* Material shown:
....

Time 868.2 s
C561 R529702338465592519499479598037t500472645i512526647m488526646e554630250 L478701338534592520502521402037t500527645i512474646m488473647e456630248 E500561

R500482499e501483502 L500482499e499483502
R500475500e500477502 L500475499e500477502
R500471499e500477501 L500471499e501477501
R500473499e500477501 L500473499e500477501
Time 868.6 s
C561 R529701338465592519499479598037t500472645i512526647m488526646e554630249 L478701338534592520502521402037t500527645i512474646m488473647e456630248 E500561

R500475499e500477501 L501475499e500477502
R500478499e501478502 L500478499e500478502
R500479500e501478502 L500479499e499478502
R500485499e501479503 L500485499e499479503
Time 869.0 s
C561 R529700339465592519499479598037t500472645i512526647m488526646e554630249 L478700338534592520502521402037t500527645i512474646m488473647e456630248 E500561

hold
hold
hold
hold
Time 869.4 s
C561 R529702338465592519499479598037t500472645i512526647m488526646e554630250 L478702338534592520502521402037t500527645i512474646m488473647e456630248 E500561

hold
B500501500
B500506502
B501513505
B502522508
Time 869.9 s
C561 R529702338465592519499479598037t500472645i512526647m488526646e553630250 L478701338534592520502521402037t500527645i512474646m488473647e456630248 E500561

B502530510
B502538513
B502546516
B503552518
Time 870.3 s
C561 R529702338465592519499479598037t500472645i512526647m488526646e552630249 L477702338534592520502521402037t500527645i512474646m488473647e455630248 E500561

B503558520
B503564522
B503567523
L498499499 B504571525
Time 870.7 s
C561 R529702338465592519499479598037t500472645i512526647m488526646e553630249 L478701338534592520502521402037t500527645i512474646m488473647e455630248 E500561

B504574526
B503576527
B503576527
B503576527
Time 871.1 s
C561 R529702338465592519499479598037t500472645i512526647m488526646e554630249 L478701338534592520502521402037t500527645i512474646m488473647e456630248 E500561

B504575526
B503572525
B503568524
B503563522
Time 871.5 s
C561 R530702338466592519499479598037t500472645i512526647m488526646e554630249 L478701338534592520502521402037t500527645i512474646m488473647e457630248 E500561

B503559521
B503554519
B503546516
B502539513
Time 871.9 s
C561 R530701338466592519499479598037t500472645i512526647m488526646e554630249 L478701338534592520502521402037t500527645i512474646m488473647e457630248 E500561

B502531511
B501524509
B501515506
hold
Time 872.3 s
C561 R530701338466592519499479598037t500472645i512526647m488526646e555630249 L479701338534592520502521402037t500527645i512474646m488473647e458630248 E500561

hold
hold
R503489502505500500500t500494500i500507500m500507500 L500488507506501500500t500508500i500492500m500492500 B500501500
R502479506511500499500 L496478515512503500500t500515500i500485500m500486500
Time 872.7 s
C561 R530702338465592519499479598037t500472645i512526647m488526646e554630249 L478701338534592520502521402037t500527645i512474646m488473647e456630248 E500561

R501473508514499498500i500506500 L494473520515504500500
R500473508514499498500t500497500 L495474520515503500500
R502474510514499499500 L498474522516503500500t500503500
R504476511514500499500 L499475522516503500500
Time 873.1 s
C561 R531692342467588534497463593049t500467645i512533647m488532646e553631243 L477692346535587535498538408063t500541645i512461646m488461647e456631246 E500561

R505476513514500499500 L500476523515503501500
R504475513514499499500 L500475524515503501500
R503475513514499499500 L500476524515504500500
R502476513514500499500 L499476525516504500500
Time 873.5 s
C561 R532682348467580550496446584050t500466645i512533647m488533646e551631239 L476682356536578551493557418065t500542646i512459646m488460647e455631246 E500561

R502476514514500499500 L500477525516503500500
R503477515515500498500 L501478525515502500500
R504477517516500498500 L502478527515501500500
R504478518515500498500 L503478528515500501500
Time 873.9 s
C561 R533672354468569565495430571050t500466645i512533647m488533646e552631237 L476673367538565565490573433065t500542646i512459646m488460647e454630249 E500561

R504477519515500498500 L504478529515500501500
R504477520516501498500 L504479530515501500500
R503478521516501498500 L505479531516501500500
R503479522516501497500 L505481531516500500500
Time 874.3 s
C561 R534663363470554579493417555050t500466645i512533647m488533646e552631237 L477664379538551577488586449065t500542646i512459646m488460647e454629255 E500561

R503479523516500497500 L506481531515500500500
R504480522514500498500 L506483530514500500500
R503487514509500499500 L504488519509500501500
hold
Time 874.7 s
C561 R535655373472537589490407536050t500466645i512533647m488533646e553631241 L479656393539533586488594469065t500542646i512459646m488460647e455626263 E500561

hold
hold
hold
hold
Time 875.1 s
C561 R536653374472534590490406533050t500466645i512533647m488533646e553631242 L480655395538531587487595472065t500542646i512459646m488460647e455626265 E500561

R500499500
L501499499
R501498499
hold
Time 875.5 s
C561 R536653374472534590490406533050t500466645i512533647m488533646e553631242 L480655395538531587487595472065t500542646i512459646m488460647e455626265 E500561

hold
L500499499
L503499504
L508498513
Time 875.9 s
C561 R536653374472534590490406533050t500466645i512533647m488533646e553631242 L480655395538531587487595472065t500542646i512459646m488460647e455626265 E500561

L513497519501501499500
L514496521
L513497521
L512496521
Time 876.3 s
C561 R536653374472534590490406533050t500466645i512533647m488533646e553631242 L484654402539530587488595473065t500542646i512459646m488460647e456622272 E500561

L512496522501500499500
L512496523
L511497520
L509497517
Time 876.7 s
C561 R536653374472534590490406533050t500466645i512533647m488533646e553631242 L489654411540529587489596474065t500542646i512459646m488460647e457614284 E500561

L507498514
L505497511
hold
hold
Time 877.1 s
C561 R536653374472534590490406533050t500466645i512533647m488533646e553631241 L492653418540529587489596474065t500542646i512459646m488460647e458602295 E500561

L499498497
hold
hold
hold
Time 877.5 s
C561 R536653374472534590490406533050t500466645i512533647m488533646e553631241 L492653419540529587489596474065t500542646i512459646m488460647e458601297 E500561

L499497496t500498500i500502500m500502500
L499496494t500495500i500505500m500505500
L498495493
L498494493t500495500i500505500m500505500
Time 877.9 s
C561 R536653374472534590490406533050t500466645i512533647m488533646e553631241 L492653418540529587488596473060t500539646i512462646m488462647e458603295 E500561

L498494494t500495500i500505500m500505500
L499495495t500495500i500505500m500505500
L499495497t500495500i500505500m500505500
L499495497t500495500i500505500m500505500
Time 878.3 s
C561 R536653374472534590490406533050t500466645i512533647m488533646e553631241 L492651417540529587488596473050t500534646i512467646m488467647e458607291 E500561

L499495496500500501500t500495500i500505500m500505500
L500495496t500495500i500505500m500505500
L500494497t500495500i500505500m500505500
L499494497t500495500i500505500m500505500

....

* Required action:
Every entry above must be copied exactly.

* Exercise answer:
Time 868.2 s
C561 R529702338465592519499479598037t500472645i512526647m488526646e554630250 L478701338534592520502521402037t500527645i512474646m488473647e456630248 E500561

R500482499e501483502 L500482499e499483502
R500475500e500477502 L500475499e500477502
R500471499e500477501 L500471499e501477501
R500473499e500477501 L500473499e500477501
Time 868.6 s
C561 R529701338465592519499479598037t500472645i512526647m488526646e554630249 L478701338534592520502521402037t500527645i512474646m488473647e456630248 E500561

R500475499e500477501 L501475499e500477502
R500478499e501478502 L500478499e500478502
R500479500e501478502 L500479499e499478502
R500485499e501479503 L500485499e499479503
Time 869.0 s
C561 R529700339465592519499479598037t500472645i512526647m488526646e554630249 L478700338534592520502521402037t500527645i512474646m488473647e456630248 E500561

hold
hold
hold
hold
Time 869.4 s
C561 R529702338465592519499479598037t500472645i512526647m488526646e554630250 L478702338534592520502521402037t500527645i512474646m488473647e456630248 E500561

hold
B500501500
B500506502
B501513505
B502522508
Time 869.9 s
C561 R529702338465592519499479598037t500472645i512526647m488526646e553630250 L478701338534592520502521402037t500527645i512474646m488473647e456630248 E500561

B502530510
B502538513
B502546516
B503552518
Time 870.3 s
C561 R529702338465592519499479598037t500472645i512526647m488526646e552630249 L477702338534592520502521402037t500527645i512474646m488473647e455630248 E500561

B503558520
B503564522
B503567523
L498499499 B504571525
Time 870.7 s
C561 R529702338465592519499479598037t500472645i512526647m488526646e553630249 L478701338534592520502521402037t500527645i512474646m488473647e455630248 E500561

B504574526
B503576527
B503576527
B503576527
Time 871.1 s
C561 R529702338465592519499479598037t500472645i512526647m488526646e554630249 L478701338534592520502521402037t500527645i512474646m488473647e456630248 E500561

B504575526
B503572525
B503568524
B503563522
Time 871.5 s
C561 R530702338466592519499479598037t500472645i512526647m488526646e554630249 L478701338534592520502521402037t500527645i512474646m488473647e457630248 E500561

B503559521
B503554519
B503546516
B502539513
Time 871.9 s
C561 R530701338466592519499479598037t500472645i512526647m488526646e554630249 L478701338534592520502521402037t500527645i512474646m488473647e457630248 E500561

B502531511
B501524509
B501515506
hold
Time 872.3 s
C561 R530701338466592519499479598037t500472645i512526647m488526646e555630249 L479701338534592520502521402037t500527645i512474646m488473647e458630248 E500561

hold
hold
R503489502505500500500t500494500i500507500m500507500 L500488507506501500500t500508500i500492500m500492500 B500501500
R502479506511500499500 L496478515512503500500t500515500i500485500m500486500
Time 872.7 s
C561 R530702338465592519499479598037t500472645i512526647m488526646e554630249 L478701338534592520502521402037t500527645i512474646m488473647e456630248 E500561

R501473508514499498500i500506500 L494473520515504500500
R500473508514499498500t500497500 L495474520515503500500
R502474510514499499500 L498474522516503500500t500503500
R504476511514500499500 L499475522516503500500
Time 873.1 s
C561 R531692342467588534497463593049t500467645i512533647m488532646e553631243 L477692346535587535498538408063t500541645i512461646m488461647e456631246 E500561

R505476513514500499500 L500476523515503501500
R504475513514499499500 L500475524515503501500
R503475513514499499500 L500476524515504500500
R502476513514500499500 L499476525516504500500
Time 873.5 s
C561 R532682348467580550496446584050t500466645i512533647m488533646e551631239 L476682356536578551493557418065t500542646i512459646m488460647e455631246 E500561

R502476514514500499500 L500477525516503500500
R503477515515500498500 L501478525515502500500
R504477517516500498500 L502478527515501500500
R504478518515500498500 L503478528515500501500
Time 873.9 s
C561 R533672354468569565495430571050t500466645i512533647m488533646e552631237 L476673367538565565490573433065t500542646i512459646m488460647e454630249 E500561

R504477519515500498500 L504478529515500501500
R504477520516501498500 L504479530515501500500
R503478521516501498500 L505479531516501500500
R503479522516501497500 L505481531516500500500
Time 874.3 s
C561 R534663363470554579493417555050t500466645i512533647m488533646e552631237 L477664379538551577488586449065t500542646i512459646m488460647e454629255 E500561

R503479523516500497500 L506481531515500500500
R504480522514500498500 L506483530514500500500
R503487514509500499500 L504488519509500501500
hold
Time 874.7 s
C561 R535655373472537589490407536050t500466645i512533647m488533646e553631241 L479656393539533586488594469065t500542646i512459646m488460647e455626263 E500561

hold
hold
hold
hold
Time 875.1 s
C561 R536653374472534590490406533050t500466645i512533647m488533646e553631242 L480655395538531587487595472065t500542646i512459646m488460647e455626265 E500561

R500499500
L501499499
R501498499
hold
Time 875.5 s
C561 R536653374472534590490406533050t500466645i512533647m488533646e553631242 L480655395538531587487595472065t500542646i512459646m488460647e455626265 E500561

hold
L500499499
L503499504
L508498513
Time 875.9 s
C561 R536653374472534590490406533050t500466645i512533647m488533646e553631242 L480655395538531587487595472065t500542646i512459646m488460647e455626265 E500561

L513497519501501499500
L514496521
L513497521
L512496521
Time 876.3 s
C561 R536653374472534590490406533050t500466645i512533647m488533646e553631242 L484654402539530587488595473065t500542646i512459646m488460647e456622272 E500561

L512496522501500499500
L512496523
L511497520
L509497517
Time 876.7 s
C561 R536653374472534590490406533050t500466645i512533647m488533646e553631242 L489654411540529587489596474065t500542646i512459646m488460647e457614284 E500561

L507498514
L505497511
hold
hold
Time 877.1 s
C561 R536653374472534590490406533050t500466645i512533647m488533646e553631241 L492653418540529587489596474065t500542646i512459646m488460647e458602295 E500561

L499498497
hold
hold
hold
Time 877.5 s
C561 R536653374472534590490406533050t500466645i512533647m488533646e553631241 L492653419540529587489596474065t500542646i512459646m488460647e458601297 E500561

L499497496t500498500i500502500m500502500
L499496494t500495500i500505500m500505500
L498495493
L498494493t500495500i500505500m500505500
Time 877.9 s
C561 R536653374472534590490406533050t500466645i512533647m488533646e553631241 L492653418540529587488596473060t500539646i512462646m488462647e458603295 E500561

L498494494t500495500i500505500m500505500
L499495495t500495500i500505500m500505500
L499495497t500495500i500505500m500505500
L499495497t500495500i500505500m500505500
Time 878.3 s
C561 R536653374472534590490406533050t500466645i512533647m488533646e553631241 L492651417540529587488596473050t500534646i512467646m488467647e458607291 E500561

L499495496500500501500t500495500i500505500m500505500
L500495496t500495500i500505500m500505500
L500494497t500495500i500505500m500505500
L499494497t500495500i500505500m500505500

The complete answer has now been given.